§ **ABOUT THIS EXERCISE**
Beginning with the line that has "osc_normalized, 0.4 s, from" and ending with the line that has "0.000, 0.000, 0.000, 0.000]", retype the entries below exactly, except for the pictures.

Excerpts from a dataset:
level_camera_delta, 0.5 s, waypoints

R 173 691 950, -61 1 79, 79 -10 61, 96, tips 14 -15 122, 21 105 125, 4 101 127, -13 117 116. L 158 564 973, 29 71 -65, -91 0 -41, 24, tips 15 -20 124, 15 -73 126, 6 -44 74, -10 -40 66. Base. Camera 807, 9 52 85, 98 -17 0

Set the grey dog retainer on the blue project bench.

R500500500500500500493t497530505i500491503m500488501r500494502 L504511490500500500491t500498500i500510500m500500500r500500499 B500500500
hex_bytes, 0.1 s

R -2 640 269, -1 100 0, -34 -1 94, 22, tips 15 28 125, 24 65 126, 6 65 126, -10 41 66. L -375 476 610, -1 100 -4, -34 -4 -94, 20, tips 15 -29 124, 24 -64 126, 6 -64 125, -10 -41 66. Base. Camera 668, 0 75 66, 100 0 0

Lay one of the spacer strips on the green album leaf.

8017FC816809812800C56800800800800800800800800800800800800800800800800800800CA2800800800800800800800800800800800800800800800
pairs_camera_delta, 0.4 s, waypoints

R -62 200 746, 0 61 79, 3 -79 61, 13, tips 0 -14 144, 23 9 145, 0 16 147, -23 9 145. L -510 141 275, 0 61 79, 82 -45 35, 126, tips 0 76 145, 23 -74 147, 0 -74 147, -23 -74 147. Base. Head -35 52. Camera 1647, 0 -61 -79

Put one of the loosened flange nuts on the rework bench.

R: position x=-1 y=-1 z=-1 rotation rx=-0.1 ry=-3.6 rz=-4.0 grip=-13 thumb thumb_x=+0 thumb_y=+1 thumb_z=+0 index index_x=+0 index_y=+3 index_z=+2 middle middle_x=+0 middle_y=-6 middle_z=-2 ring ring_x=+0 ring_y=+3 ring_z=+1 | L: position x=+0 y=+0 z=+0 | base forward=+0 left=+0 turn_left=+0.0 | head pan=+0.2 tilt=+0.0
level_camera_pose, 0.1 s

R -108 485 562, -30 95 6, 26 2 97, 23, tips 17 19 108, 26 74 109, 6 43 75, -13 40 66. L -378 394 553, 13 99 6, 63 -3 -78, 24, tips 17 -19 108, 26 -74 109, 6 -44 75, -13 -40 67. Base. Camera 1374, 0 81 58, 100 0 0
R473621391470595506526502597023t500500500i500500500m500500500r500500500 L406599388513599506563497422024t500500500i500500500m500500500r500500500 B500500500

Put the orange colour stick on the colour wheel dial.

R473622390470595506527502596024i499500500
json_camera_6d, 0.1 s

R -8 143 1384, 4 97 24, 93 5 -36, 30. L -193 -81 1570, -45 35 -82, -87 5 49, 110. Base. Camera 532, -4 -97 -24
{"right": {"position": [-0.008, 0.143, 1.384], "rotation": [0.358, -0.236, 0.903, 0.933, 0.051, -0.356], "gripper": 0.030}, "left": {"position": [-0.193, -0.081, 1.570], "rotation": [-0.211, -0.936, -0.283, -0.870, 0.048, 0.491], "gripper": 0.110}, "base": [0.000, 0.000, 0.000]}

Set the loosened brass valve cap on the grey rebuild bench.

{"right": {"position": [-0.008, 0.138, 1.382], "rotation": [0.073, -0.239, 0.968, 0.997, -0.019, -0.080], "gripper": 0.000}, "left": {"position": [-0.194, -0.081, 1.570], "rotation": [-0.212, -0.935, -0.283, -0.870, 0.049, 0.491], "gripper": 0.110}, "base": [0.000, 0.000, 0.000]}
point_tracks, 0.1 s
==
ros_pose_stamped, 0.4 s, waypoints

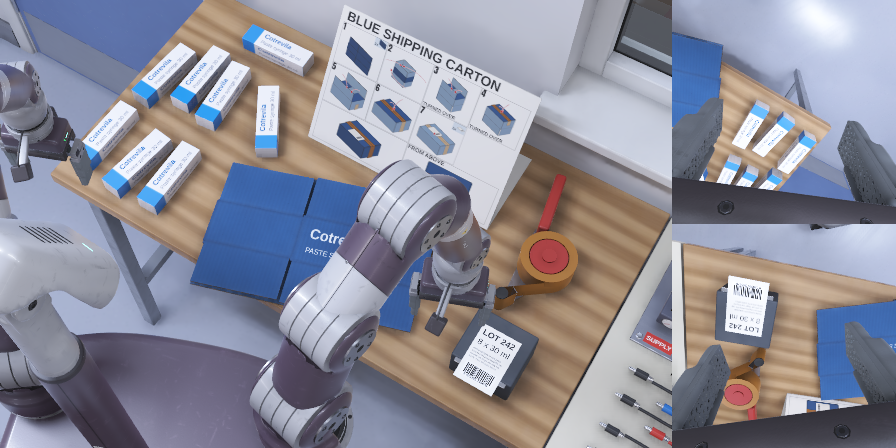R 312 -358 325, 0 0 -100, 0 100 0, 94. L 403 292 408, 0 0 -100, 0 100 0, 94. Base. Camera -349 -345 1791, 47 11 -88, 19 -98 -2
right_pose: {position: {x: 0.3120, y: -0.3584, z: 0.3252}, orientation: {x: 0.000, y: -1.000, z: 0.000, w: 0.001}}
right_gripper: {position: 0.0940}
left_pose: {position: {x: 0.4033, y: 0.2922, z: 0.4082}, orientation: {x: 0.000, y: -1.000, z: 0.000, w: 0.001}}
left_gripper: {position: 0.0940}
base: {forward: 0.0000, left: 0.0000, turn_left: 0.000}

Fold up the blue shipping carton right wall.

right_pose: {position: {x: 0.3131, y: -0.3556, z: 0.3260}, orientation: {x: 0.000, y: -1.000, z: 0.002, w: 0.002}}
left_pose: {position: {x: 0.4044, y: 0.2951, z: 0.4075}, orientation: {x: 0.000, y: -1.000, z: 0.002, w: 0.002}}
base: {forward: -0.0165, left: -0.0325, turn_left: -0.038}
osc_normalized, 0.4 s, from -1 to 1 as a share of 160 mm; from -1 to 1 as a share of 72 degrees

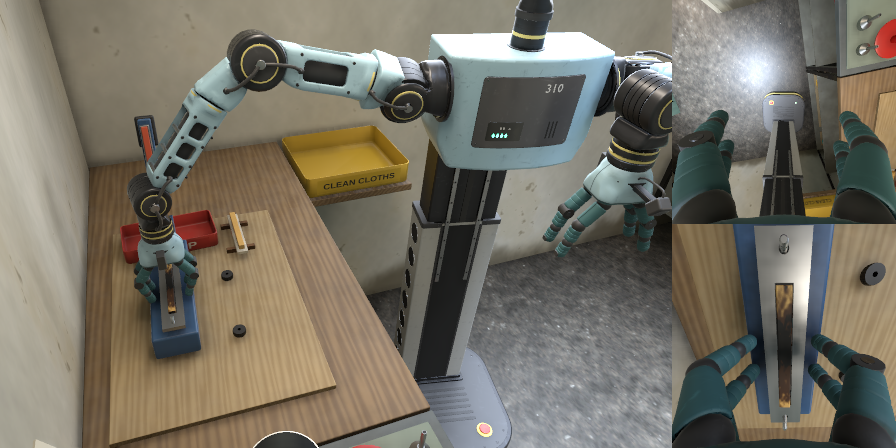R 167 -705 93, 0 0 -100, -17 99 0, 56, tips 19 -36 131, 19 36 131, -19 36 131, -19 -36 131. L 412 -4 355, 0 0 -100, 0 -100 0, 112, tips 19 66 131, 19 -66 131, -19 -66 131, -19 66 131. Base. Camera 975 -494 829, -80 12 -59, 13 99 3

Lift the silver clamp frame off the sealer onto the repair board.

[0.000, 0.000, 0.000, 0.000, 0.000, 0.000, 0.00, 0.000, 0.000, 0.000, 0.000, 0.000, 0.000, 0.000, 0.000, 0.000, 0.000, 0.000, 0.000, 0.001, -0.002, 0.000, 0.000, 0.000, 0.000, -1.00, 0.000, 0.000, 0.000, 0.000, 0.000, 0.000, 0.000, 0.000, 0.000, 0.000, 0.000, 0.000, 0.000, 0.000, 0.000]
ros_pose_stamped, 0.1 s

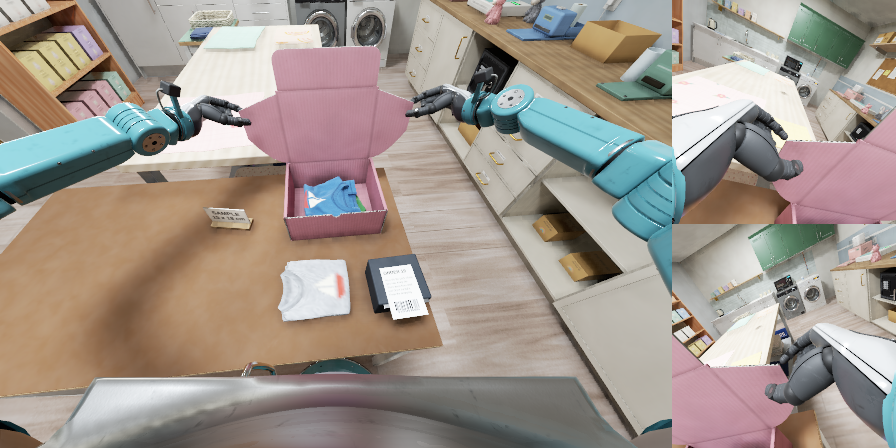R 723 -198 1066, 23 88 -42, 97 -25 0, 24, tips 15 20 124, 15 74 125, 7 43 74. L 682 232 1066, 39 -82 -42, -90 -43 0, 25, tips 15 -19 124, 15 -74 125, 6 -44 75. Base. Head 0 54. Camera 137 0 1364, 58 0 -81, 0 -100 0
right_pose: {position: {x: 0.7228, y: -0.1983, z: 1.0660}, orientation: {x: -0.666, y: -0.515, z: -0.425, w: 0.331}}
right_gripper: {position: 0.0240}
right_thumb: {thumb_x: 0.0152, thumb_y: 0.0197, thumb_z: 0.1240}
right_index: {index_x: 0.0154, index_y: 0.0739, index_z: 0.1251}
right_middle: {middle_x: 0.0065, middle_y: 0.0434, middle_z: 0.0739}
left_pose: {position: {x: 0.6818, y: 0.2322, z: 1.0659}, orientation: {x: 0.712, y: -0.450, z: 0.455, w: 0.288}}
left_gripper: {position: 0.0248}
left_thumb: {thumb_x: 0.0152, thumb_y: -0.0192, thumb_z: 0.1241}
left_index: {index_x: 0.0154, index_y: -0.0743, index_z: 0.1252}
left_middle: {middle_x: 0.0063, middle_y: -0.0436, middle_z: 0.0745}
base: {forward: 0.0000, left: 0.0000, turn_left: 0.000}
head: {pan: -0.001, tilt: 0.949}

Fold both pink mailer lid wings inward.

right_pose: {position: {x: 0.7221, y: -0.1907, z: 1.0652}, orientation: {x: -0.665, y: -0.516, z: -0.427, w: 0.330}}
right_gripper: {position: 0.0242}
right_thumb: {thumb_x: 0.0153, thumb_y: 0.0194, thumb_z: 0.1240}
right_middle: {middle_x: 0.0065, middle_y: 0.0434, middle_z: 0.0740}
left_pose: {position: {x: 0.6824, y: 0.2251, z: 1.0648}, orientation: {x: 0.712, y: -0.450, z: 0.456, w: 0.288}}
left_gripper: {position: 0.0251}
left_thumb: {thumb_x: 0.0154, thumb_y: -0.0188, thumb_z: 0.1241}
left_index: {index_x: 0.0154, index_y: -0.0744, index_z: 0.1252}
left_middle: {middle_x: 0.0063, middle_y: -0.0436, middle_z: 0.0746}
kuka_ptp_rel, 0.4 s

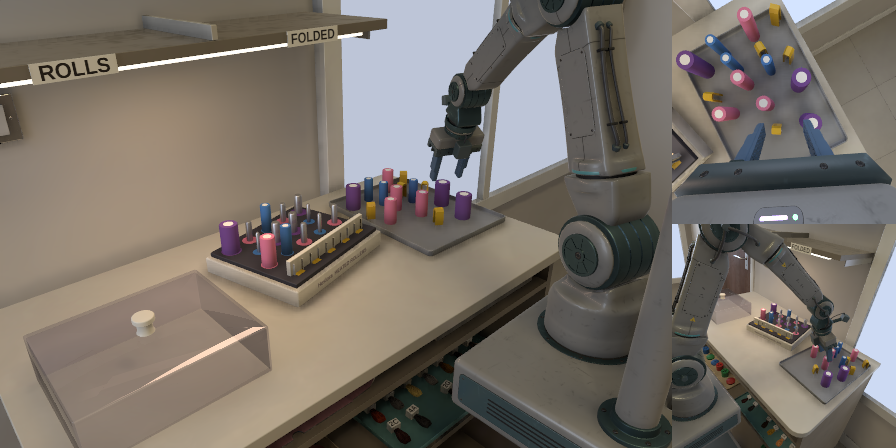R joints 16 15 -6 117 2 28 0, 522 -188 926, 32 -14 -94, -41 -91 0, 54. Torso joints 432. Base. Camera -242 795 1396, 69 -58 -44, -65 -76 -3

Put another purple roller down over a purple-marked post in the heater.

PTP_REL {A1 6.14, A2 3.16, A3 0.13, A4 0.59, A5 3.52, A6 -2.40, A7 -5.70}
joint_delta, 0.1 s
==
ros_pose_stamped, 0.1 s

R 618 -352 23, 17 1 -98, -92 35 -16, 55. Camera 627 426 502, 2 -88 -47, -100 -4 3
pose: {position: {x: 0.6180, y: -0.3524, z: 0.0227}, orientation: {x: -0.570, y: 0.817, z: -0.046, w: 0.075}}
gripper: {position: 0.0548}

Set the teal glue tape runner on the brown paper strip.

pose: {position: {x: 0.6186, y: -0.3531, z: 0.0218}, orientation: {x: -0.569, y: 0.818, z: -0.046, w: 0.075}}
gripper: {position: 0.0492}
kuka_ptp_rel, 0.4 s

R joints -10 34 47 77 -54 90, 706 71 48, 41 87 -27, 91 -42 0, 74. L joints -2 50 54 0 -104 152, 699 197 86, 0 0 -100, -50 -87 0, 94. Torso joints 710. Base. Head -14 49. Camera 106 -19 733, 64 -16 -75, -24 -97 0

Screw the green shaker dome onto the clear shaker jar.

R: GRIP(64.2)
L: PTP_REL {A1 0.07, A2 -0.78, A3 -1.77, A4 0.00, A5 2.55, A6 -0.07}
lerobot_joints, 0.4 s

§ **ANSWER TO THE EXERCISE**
osc_normalized, 0.4 s, from -1 to 1 as a share of 160 mm; from -1 to 1 as a share of 72 degrees

R 167 -705 93, 0 0 -100, -17 99 0, 56, tips 19 -36 131, 19 36 131, -19 36 131, -19 -36 131. L 412 -4 355, 0 0 -100, 0 -100 0, 112, tips 19 66 131, 19 -66 131, -19 -66 131, -19 66 131. Base. Camera 975 -494 829, -80 12 -59, 13 99 3

Lift the silver clamp frame off the sealer onto the repair board.

[0.000, 0.000, 0.000, 0.000, 0.000, 0.000, 0.00, 0.000, 0.000, 0.000, 0.000, 0.000, 0.000, 0.000, 0.000, 0.000, 0.000, 0.000, 0.000, 0.001, -0.002, 0.000, 0.000, 0.000, 0.000, -1.00, 0.000, 0.000, 0.000, 0.000, 0.000, 0.000, 0.000, 0.000, 0.000, 0.000, 0.000, 0.000, 0.000, 0.000, 0.000]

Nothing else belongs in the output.